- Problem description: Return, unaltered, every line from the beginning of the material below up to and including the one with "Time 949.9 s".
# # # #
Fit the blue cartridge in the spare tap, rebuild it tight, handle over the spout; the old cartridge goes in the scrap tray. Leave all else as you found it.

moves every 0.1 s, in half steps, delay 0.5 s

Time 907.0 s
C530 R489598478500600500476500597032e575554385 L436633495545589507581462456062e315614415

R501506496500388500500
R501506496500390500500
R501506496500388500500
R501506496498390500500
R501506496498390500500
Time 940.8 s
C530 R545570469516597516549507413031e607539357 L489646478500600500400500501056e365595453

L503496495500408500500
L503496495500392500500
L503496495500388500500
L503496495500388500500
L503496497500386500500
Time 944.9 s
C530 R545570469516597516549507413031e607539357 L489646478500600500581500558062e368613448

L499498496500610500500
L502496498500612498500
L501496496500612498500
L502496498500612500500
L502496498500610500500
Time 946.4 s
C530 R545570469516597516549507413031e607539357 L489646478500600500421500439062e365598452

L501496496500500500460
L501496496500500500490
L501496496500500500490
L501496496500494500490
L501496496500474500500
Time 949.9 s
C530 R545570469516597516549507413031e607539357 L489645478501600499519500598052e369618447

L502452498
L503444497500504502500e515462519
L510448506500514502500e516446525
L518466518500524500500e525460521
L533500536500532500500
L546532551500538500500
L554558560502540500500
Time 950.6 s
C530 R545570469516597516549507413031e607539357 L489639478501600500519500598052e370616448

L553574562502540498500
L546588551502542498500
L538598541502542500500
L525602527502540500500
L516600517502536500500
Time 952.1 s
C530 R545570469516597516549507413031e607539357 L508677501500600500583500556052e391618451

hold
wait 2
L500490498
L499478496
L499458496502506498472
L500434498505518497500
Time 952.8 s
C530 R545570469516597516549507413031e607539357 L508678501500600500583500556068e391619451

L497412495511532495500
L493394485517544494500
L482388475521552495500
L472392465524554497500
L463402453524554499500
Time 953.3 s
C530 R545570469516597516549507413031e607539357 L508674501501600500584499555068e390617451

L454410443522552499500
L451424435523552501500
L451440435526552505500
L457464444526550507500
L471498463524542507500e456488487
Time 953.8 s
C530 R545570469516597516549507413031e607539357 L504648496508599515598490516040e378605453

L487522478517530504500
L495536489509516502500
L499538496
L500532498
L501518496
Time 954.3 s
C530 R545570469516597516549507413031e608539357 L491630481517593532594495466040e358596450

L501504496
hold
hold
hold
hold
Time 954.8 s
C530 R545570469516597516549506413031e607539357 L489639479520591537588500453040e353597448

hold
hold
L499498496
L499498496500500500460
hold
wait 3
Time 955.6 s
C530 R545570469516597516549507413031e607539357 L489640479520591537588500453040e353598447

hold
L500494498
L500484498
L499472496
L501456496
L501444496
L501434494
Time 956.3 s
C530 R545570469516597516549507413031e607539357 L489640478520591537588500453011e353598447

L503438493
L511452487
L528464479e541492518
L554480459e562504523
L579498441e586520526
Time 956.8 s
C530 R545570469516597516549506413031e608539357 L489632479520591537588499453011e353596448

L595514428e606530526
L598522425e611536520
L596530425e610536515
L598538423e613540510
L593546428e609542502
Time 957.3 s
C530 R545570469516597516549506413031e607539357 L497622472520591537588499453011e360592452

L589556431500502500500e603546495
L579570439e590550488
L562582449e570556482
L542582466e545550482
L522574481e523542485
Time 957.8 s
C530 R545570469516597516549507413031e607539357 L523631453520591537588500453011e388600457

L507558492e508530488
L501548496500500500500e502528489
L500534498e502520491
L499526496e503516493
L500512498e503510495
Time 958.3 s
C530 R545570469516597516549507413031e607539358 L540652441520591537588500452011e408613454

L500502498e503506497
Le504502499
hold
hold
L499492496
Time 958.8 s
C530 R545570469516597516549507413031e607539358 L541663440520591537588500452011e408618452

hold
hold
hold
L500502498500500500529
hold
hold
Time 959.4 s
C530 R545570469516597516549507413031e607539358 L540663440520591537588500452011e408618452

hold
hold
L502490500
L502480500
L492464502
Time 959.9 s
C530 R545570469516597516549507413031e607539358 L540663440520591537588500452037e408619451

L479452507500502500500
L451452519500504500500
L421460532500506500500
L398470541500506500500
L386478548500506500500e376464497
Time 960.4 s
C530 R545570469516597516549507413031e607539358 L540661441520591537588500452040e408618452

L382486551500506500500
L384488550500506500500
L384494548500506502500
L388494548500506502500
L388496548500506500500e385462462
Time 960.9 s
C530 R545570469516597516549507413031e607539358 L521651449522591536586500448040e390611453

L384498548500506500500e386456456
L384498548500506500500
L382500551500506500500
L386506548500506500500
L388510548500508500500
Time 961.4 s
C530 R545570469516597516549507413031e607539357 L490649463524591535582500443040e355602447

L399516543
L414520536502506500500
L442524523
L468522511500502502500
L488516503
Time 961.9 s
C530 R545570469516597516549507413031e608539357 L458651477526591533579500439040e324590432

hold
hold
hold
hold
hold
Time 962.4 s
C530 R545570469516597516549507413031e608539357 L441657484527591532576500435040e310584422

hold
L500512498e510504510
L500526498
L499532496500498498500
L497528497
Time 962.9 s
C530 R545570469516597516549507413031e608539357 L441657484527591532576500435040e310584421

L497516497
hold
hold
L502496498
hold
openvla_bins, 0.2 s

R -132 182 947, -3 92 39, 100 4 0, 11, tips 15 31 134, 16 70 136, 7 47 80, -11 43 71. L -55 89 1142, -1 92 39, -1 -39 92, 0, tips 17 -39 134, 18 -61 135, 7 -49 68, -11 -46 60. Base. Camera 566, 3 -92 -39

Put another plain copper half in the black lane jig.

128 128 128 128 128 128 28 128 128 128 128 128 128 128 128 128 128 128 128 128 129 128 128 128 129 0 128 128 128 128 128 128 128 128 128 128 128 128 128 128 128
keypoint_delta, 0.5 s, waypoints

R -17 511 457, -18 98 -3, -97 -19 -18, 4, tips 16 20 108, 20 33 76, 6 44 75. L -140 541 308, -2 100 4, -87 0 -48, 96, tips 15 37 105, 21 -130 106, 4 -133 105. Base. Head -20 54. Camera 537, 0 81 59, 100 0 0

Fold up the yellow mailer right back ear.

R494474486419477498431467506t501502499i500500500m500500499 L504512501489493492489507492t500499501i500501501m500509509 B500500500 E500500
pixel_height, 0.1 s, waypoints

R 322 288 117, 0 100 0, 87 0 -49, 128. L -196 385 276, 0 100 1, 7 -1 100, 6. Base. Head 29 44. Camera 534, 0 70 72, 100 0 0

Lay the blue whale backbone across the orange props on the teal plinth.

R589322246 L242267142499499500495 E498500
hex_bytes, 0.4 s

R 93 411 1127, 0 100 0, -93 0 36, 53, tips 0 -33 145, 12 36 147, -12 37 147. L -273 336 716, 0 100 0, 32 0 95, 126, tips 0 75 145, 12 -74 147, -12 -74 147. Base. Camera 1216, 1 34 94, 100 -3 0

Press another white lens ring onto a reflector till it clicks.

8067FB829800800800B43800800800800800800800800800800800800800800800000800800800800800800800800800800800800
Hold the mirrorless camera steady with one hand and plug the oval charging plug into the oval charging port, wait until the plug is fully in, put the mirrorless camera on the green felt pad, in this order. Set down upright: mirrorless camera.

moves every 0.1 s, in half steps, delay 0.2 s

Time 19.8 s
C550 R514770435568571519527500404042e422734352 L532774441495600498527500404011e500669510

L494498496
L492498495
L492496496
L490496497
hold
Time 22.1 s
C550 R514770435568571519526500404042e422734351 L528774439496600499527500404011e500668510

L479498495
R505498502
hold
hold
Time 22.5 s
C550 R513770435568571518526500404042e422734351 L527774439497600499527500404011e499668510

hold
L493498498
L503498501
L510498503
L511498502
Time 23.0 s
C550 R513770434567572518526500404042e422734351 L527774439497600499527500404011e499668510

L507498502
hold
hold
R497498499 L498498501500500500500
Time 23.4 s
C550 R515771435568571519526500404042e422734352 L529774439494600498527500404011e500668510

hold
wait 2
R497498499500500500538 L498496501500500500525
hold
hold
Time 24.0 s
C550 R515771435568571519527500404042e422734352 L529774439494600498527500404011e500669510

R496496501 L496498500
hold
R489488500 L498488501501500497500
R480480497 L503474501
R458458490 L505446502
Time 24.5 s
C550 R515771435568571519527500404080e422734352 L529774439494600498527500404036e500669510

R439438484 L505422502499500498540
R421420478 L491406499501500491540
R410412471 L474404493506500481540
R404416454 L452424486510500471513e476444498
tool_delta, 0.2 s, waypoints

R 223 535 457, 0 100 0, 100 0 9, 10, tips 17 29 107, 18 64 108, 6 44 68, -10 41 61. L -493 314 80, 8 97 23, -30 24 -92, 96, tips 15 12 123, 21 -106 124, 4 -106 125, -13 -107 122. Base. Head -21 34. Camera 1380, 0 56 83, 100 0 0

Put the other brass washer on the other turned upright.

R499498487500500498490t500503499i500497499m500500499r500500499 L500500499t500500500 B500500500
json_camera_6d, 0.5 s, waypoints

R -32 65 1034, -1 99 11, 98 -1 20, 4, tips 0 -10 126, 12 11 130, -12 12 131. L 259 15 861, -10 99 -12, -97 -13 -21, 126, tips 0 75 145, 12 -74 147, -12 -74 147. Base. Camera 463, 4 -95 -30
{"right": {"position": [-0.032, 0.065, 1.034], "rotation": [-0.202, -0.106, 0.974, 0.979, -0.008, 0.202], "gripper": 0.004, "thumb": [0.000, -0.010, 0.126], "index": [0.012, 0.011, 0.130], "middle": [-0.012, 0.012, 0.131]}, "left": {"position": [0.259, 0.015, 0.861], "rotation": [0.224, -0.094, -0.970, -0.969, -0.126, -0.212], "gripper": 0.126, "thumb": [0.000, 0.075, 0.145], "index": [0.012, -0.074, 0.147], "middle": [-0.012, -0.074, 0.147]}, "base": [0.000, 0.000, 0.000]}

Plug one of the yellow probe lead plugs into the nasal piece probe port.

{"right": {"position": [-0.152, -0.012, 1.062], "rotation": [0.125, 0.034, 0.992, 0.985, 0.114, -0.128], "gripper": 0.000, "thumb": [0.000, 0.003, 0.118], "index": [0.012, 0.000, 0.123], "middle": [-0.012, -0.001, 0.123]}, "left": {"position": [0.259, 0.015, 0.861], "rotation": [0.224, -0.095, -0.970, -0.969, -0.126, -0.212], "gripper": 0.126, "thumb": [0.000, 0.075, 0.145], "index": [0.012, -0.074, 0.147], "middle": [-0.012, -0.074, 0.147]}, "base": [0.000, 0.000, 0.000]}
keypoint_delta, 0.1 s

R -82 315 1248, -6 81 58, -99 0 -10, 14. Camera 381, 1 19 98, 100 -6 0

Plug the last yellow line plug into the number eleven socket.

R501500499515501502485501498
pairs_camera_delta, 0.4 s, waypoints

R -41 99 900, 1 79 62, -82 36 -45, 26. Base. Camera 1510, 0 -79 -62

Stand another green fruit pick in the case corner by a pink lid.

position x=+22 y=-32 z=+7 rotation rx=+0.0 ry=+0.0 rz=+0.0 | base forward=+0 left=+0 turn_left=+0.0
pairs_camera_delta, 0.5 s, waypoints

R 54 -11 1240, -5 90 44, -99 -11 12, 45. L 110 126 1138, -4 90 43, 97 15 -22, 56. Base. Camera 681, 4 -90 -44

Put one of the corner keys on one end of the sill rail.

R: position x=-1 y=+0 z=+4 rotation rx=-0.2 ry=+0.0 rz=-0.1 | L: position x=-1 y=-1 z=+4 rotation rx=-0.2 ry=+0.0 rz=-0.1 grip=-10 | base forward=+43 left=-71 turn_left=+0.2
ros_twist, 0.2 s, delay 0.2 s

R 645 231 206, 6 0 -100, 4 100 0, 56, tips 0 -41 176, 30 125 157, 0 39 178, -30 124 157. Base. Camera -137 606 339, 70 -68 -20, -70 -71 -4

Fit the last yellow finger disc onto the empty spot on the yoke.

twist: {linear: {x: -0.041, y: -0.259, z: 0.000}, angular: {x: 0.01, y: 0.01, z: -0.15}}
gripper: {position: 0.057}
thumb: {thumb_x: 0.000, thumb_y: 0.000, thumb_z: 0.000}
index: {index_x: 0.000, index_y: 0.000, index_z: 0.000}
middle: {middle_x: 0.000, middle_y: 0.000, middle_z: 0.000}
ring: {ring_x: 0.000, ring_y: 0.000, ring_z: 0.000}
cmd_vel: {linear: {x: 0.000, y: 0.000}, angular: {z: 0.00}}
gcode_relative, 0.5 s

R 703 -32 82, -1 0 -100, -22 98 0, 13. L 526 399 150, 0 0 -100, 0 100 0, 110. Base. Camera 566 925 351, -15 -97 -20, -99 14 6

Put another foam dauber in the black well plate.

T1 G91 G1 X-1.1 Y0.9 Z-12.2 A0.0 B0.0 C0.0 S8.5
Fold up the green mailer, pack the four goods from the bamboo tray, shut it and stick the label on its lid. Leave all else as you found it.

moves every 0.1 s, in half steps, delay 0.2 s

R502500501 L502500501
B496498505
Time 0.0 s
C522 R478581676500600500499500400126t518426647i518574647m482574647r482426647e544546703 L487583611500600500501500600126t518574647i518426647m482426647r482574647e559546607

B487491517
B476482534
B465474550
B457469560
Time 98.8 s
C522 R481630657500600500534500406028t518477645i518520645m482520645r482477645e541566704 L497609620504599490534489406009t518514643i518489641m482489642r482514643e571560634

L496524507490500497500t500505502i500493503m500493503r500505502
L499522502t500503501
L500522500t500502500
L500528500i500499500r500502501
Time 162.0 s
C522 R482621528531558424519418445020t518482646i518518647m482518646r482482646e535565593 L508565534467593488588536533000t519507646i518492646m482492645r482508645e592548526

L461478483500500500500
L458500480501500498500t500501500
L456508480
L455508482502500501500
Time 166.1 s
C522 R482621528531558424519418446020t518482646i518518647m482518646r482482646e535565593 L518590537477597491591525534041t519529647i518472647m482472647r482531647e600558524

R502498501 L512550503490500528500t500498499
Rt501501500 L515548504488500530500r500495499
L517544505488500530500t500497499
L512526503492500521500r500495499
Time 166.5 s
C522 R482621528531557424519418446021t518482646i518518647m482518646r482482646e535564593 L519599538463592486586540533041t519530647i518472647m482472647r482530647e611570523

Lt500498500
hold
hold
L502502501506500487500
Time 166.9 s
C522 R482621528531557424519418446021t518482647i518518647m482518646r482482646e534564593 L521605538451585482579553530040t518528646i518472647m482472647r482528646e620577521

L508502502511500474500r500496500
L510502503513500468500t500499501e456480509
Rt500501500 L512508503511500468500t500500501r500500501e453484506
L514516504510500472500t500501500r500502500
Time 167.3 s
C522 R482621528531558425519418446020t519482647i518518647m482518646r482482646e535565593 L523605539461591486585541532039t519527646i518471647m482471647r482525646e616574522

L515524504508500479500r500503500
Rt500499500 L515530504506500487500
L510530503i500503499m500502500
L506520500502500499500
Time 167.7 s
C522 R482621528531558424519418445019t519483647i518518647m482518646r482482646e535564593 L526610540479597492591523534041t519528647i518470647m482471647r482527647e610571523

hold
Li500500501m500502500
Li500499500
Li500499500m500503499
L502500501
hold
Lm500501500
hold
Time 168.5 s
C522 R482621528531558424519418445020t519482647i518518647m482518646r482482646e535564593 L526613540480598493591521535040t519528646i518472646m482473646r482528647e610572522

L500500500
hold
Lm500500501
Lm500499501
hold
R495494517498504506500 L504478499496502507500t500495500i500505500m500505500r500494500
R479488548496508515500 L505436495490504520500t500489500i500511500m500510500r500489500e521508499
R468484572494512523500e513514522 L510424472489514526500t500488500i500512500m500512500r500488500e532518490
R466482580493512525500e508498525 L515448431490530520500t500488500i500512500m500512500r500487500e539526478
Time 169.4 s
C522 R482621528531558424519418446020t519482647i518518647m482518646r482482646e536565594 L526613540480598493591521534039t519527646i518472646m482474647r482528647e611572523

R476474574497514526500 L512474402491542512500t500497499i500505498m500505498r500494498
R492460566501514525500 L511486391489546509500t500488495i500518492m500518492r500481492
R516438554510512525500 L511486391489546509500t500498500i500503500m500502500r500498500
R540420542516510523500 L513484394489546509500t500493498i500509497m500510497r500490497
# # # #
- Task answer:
Fit the blue cartridge in the spare tap, rebuild it tight, handle over the spout; the old cartridge goes in the scrap tray. Leave all else as you found it.

moves every 0.1 s, in half steps, delay 0.5 s

Time 907.0 s
C530 R489598478500600500476500597032e575554385 L436633495545589507581462456062e315614415

R501506496500388500500
R501506496500390500500
R501506496500388500500
R501506496498390500500
R501506496498390500500
Time 940.8 s
C530 R545570469516597516549507413031e607539357 L489646478500600500400500501056e365595453

L503496495500408500500
L503496495500392500500
L503496495500388500500
L503496495500388500500
L503496497500386500500
Time 944.9 s
C530 R545570469516597516549507413031e607539357 L489646478500600500581500558062e368613448

L499498496500610500500
L502496498500612498500
L501496496500612498500
L502496498500612500500
L502496498500610500500
Time 946.4 s
C530 R545570469516597516549507413031e607539357 L489646478500600500421500439062e365598452

L501496496500500500460
L501496496500500500490
L501496496500500500490
L501496496500494500490
L501496496500474500500
Time 949.9 s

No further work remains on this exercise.